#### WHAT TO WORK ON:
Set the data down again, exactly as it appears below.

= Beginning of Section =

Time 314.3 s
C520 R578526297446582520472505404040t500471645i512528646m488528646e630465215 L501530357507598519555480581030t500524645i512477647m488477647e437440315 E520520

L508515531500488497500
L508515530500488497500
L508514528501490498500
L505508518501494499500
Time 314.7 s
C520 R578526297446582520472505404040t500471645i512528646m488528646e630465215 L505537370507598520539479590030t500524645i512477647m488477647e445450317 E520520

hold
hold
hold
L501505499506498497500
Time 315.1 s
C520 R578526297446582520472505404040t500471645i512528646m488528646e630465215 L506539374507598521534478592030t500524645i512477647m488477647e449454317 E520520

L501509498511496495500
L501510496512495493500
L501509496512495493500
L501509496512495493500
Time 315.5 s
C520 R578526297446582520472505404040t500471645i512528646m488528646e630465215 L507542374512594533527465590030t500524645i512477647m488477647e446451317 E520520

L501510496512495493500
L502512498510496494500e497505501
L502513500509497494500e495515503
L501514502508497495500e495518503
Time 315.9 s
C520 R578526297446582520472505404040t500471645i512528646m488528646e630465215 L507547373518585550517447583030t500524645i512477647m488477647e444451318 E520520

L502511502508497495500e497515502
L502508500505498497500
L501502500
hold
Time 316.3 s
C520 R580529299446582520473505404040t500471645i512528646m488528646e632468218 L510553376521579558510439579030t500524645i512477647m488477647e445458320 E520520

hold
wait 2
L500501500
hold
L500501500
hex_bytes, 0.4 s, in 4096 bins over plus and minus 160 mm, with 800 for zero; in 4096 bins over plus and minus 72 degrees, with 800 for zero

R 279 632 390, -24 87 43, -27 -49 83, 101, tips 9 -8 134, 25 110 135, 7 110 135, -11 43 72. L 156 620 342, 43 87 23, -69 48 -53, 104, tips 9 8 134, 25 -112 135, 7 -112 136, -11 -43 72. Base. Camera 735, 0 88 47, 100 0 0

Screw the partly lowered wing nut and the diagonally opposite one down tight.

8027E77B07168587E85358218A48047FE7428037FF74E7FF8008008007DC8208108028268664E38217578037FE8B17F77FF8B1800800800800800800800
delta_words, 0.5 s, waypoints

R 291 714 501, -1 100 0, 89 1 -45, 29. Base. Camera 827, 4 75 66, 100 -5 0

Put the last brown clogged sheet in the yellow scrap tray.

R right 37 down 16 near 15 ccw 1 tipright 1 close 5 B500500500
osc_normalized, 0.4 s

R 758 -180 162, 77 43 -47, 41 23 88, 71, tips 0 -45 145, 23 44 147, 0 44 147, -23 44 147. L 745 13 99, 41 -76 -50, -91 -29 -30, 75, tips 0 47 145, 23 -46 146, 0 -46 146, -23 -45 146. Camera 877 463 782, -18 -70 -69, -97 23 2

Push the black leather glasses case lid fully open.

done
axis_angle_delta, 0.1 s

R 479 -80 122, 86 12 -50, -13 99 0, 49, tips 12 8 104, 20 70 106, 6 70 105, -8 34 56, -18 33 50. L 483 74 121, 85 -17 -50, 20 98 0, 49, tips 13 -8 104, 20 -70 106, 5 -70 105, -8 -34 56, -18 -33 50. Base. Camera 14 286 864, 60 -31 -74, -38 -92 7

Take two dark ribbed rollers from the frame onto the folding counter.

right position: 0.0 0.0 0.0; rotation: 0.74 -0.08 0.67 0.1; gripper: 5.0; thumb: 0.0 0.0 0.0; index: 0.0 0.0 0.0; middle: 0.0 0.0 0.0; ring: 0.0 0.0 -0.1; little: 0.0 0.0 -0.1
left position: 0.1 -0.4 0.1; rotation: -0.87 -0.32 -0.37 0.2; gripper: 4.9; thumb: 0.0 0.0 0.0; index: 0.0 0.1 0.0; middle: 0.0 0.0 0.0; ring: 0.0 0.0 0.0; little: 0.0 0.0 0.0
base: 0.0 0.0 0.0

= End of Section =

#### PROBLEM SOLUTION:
Time 314.3 s
C520 R578526297446582520472505404040t500471645i512528646m488528646e630465215 L501530357507598519555480581030t500524645i512477647m488477647e437440315 E520520

L508515531500488497500
L508515530500488497500
L508514528501490498500
L505508518501494499500
Time 314.7 s
C520 R578526297446582520472505404040t500471645i512528646m488528646e630465215 L505537370507598520539479590030t500524645i512477647m488477647e445450317 E520520

hold
hold
hold
L501505499506498497500
Time 315.1 s
C520 R578526297446582520472505404040t500471645i512528646m488528646e630465215 L506539374507598521534478592030t500524645i512477647m488477647e449454317 E520520

L501509498511496495500
L501510496512495493500
L501509496512495493500
L501509496512495493500
Time 315.5 s
C520 R578526297446582520472505404040t500471645i512528646m488528646e630465215 L507542374512594533527465590030t500524645i512477647m488477647e446451317 E520520

L501510496512495493500
L502512498510496494500e497505501
L502513500509497494500e495515503
L501514502508497495500e495518503
Time 315.9 s
C520 R578526297446582520472505404040t500471645i512528646m488528646e630465215 L507547373518585550517447583030t500524645i512477647m488477647e444451318 E520520

L502511502508497495500e497515502
L502508500505498497500
L501502500
hold
Time 316.3 s
C520 R580529299446582520473505404040t500471645i512528646m488528646e632468218 L510553376521579558510439579030t500524645i512477647m488477647e445458320 E520520

hold
wait 2
L500501500
hold
L500501500
hex_bytes, 0.4 s, in 4096 bins over plus and minus 160 mm, with 800 for zero; in 4096 bins over plus and minus 72 degrees, with 800 for zero

R 279 632 390, -24 87 43, -27 -49 83, 101, tips 9 -8 134, 25 110 135, 7 110 135, -11 43 72. L 156 620 342, 43 87 23, -69 48 -53, 104, tips 9 8 134, 25 -112 135, 7 -112 136, -11 -43 72. Base. Camera 735, 0 88 47, 100 0 0

Screw the partly lowered wing nut and the diagonally opposite one down tight.

8027E77B07168587E85358218A48047FE7428037FF74E7FF8008008007DC8208108028268664E38217578037FE8B17F77FF8B1800800800800800800800
delta_words, 0.5 s, waypoints

R 291 714 501, -1 100 0, 89 1 -45, 29. Base. Camera 827, 4 75 66, 100 -5 0

Put the last brown clogged sheet in the yellow scrap tray.

R right 37 down 16 near 15 ccw 1 tipright 1 close 5 B500500500
osc_normalized, 0.4 s

R 758 -180 162, 77 43 -47, 41 23 88, 71, tips 0 -45 145, 23 44 147, 0 44 147, -23 44 147. L 745 13 99, 41 -76 -50, -91 -29 -30, 75, tips 0 47 145, 23 -46 146, 0 -46 146, -23 -45 146. Camera 877 463 782, -18 -70 -69, -97 23 2

Push the black leather glasses case lid fully open.

done
axis_angle_delta, 0.1 s

R 479 -80 122, 86 12 -50, -13 99 0, 49, tips 12 8 104, 20 70 106, 6 70 105, -8 34 56, -18 33 50. L 483 74 121, 85 -17 -50, 20 98 0, 49, tips 13 -8 104, 20 -70 106, 5 -70 105, -8 -34 56, -18 -33 50. Base. Camera 14 286 864, 60 -31 -74, -38 -92 7

Take two dark ribbed rollers from the frame onto the folding counter.

right position: 0.0 0.0 0.0; rotation: 0.74 -0.08 0.67 0.1; gripper: 5.0; thumb: 0.0 0.0 0.0; index: 0.0 0.0 0.0; middle: 0.0 0.0 0.0; ring: 0.0 0.0 -0.1; little: 0.0 0.0 -0.1
left position: 0.1 -0.4 0.1; rotation: -0.87 -0.32 -0.37 0.2; gripper: 4.9; thumb: 0.0 0.0 0.0; index: 0.0 0.1 0.0; middle: 0.0 0.0 0.0; ring: 0.0 0.0 0.0; little: 0.0 0.0 0.0
base: 0.0 0.0 0.0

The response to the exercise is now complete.